Al efecto, quedan rescindidos los pactos nacionales entre empresarios, trabajadores y gobiernos que abrían las puertas de seguridad social y a la política de pleno empleo a cambio de la aceptación de la disciplina de empresas y mercados. El outsourcing, el offshoring, la desgravación de los impuestos directos y el ascenso de los gravámenes al trabajo y la misma crisis económica hacen crónica, alta, la desocupación en los países industrializados y enorme el tamaño del trabajo subterráneo en las naciones en desarrollo.
Por lo demás, los centros fabriles pierden importancia como núcleos principales de convivencia en la producción. De un lado, como se dijo, cobran carta de naturalización el desempleo y la informalidad. De otro lado, no sólo los nuevos sectores dinámicos generan menos empleos —industrias digitales versus industria automotriz, por ejemplo—, también la producción se desarraiga geográficamente desplazando mano de obra de sus antiguos asentamientos, al tiempo que la terciarización de las economías con sus bajas remuneraciones se convierte en el único refugio de los trabajadores cesados de las fábricas.

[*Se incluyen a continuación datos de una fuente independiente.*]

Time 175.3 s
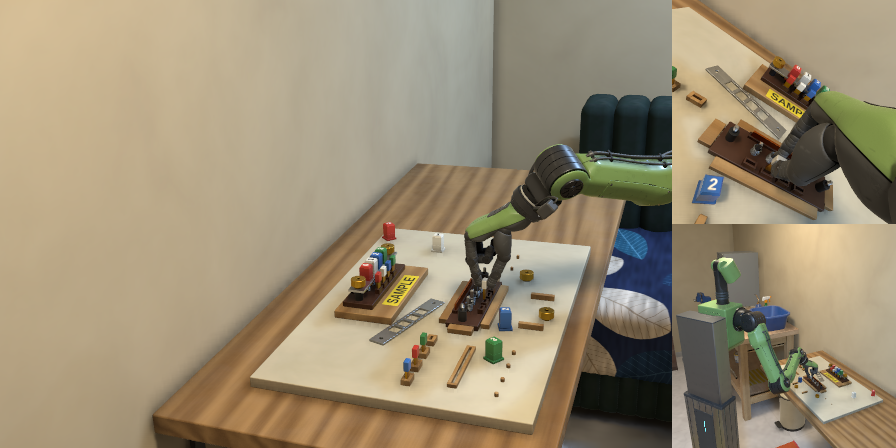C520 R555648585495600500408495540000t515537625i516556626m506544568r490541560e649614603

Por igual se observa multiplicación de ocupaciones fuera de las regulaciones de los mercados formales de trabajo: asesores, profesionistas, artistas, deportistas, funcionarios públicos o empleados por cuenta propia.

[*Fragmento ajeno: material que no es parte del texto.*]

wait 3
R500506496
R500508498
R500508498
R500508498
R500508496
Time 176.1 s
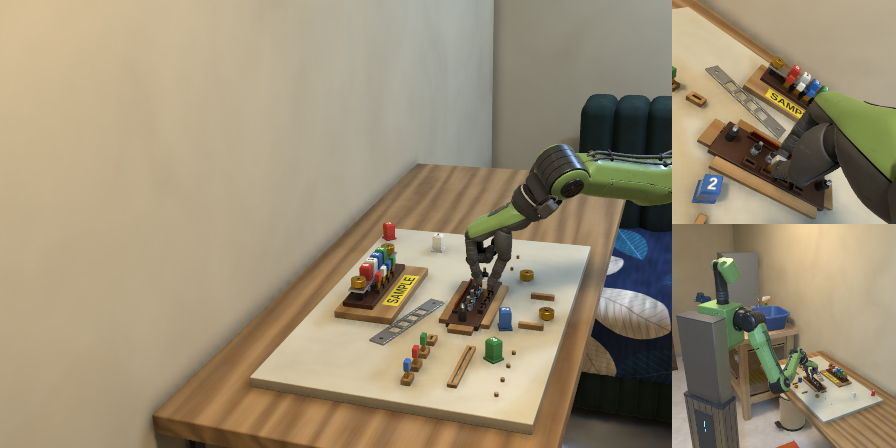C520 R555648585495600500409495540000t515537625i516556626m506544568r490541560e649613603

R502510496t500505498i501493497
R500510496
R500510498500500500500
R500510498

La economía occidental ya globalizada descansa más que nunca en el acrecentamiento incesante de la productividad, la tecnología y la innovación. En principio ello permitiría no sólo mejorar los niveles mundiales de vida, sino acrecentar la igualdad, humanizar el trabajo y el descanso de los trabajadores. En cambio, lo que se observa es desempleo, marginación, como manifestaciones de que el sistema económico hace superfluos a muchos hombres y privatiza la propiedad intelectual, el talento y el conocimiento.

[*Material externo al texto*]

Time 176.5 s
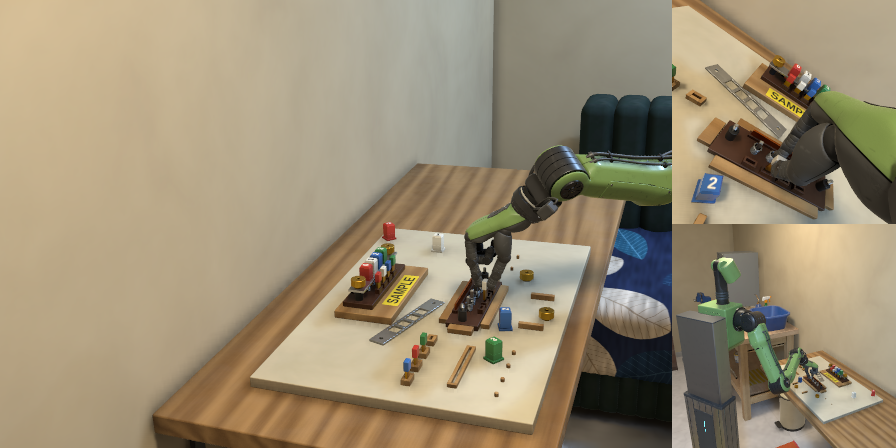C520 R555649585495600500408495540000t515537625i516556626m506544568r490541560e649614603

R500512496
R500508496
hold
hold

Sin duda, prevalece el dominio de grandes empresas que forman cadenas enormes de finanzas, de producción y de comercio. La oligopolización avanza sin tropiezos, alimentada por los intensos procesos transnacionales de privatización, fusión y adquisición de empresas, características de la alta movilidad del capital, así como por la liquidez internacional derivada del financiamiento de los déficit comerciales de Estados Unidos y por otros fenómenos importantes. El pequeño empresario clásico —que invertía, organizaba la producción y se apropiaba de las utilidades— es una especie en extinción. En más de un sentido, los capitalistas han sido sustituidos por administradores espléndidamente remunerados; la propiedad de las empresas, o al menos su control, pasa a manos de bancos u otras instituciones de intermediación financiera. En cierto sentido se avanza a una especie de capitalismo sin clase media, sin burguesía, sustituida esta última por mandos financieros privados en unas latitudes y, en otras (China), por gobiernos altamente intervencionistas y por los manejadores de los fondos soberanos o de las reservas de divisas internacionales en rápido ascenso en muchos países.
A la vanguardia de la fusión de los mercados occidentales, se ubica el poder financiero con jerarquía de mando en el grueso de las empresas del primer mundo. Los grandes inversionistas institucionales —fondos de inversión, compañías de seguros, fondos de pensión, etcétera— tienen el poder de manejar el grueso de los ahorros universales acumulados y de subordinar a la tecnoburocracia de las empresas no financieras. En 17 países de la OCDE, según el FMI, los activos manejados por los inversionistas institucionales (2009), sumaron 60.3 millones de millones de dólares o 174% de su producto conjunto.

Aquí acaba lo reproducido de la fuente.